We were chasing that deer in the quad and next thing I remember I woke up in my RAs bed. I'm probably in trouble.
I called Tyra Banks a whore to her face. A sure sign I should go home. Instead I went to the gay bar.
I am too pretty for them to be this angry at me.
we were taking shots of hot tequila, which is even worse than it sounds
Restaurants Roasting People Who Gave Them Negative Yelp Reviews (25 Pics)
Drunk. The frashmen love me. Give them. Toilrt paper. And shiots
I woke up in a sink... Not like curled up on top of it though. I was standing, bent over, face first. IN THE DAMN SINK.
I was giving a campus tour, when a drunk senior came up behind me and shouted at the group, "If Jesus ain't your homeboy - get the fuck off this campus!" Looks like his religion course is paying off...

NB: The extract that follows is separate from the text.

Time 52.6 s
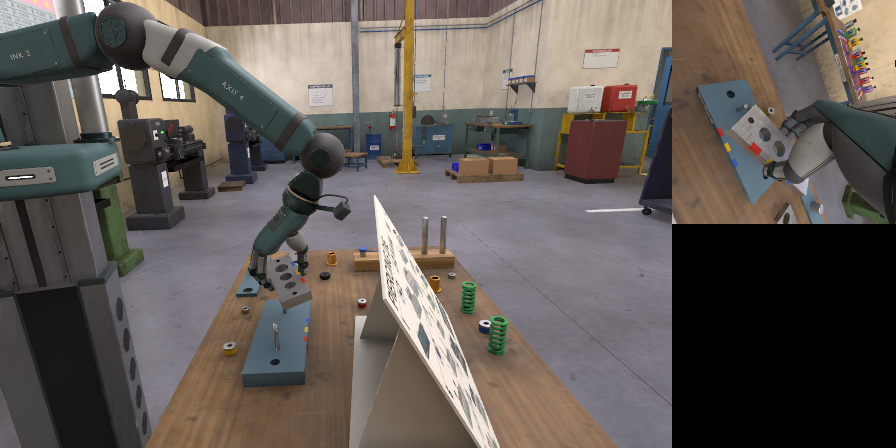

Like there's an 87% chance I'll end up on the bedroom floor demanding sex while freestyling in your face. I'm going to buy rum.
I just got hit with cramps and found a mystery pill. I'm gonna stay put for an hour and at least see what happens.
Woman Posts Harassing DMs From Creep Online, Now He’s Upset Because People Told His Mom
I'll like his pictures on Instagram every once and a while so that when he sees my name he is reminded of the best blow job he's ever gotten.
My life has turned into sitting in the driveway listening to Total Eclipse of the Heart while staring at the Blue Moon. Hey, August. Let's be nice. I need help.
It's cool bro. The video I have of you drunk trying to fix it with the sonic screwdriver was worth it.
OKAY THAT'S CREEPY AND I'D PROBABLY ACCIDENTLY ORGASM
We're going through the drive-through at mcdonalds while pulling sam behind us in the wheelchair and having them hand him the food. Let me know how this went in the morning
We broke into a construction site had sex on a scissor lift and realized it was a church...tomorrow again??